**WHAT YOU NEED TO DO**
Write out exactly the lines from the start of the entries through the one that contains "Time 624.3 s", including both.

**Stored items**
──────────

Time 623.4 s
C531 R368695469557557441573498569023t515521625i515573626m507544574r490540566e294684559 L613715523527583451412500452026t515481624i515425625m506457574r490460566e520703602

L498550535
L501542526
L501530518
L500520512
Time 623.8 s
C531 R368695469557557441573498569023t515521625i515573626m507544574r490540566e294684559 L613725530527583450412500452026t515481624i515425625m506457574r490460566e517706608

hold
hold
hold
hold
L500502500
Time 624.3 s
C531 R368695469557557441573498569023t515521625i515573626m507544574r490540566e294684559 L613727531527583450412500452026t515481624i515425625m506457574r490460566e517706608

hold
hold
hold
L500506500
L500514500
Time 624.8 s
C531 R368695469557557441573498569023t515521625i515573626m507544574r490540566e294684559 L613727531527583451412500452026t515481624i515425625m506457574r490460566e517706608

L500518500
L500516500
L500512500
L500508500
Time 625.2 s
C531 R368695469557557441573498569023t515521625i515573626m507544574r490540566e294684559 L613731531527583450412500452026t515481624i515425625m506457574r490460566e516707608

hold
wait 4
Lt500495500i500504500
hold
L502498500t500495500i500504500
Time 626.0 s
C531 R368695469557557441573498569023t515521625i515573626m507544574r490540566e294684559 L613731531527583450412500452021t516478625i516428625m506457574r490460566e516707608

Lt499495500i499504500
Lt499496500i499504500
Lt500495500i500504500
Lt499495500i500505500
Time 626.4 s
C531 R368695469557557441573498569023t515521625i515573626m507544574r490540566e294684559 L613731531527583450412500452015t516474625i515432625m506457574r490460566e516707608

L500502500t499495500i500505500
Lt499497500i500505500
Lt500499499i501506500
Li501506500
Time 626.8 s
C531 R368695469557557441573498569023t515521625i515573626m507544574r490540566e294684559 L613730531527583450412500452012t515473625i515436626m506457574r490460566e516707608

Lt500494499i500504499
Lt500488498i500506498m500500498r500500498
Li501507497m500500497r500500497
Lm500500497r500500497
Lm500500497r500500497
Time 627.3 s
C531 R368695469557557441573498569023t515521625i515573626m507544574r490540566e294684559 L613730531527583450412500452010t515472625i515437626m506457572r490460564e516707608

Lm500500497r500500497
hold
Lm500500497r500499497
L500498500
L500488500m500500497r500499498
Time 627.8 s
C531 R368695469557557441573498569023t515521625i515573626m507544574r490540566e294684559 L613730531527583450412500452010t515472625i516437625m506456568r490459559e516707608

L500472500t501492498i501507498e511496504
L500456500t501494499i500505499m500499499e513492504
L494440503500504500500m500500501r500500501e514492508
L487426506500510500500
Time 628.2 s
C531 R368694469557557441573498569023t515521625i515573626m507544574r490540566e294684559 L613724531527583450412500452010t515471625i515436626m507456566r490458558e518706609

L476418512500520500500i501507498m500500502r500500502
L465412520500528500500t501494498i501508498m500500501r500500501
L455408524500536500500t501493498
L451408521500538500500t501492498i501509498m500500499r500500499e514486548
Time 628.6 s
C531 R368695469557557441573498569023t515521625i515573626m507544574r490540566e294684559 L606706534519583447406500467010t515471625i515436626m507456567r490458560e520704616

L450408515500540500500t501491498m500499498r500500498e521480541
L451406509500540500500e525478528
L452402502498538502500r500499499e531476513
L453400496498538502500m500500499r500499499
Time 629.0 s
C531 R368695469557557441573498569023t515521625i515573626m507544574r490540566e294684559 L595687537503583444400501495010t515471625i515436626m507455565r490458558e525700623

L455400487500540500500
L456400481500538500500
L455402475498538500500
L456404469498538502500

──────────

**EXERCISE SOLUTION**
Time 623.4 s
C531 R368695469557557441573498569023t515521625i515573626m507544574r490540566e294684559 L613715523527583451412500452026t515481624i515425625m506457574r490460566e520703602

L498550535
L501542526
L501530518
L500520512
Time 623.8 s
C531 R368695469557557441573498569023t515521625i515573626m507544574r490540566e294684559 L613725530527583450412500452026t515481624i515425625m506457574r490460566e517706608

hold
hold
hold
hold
L500502500
Time 624.3 s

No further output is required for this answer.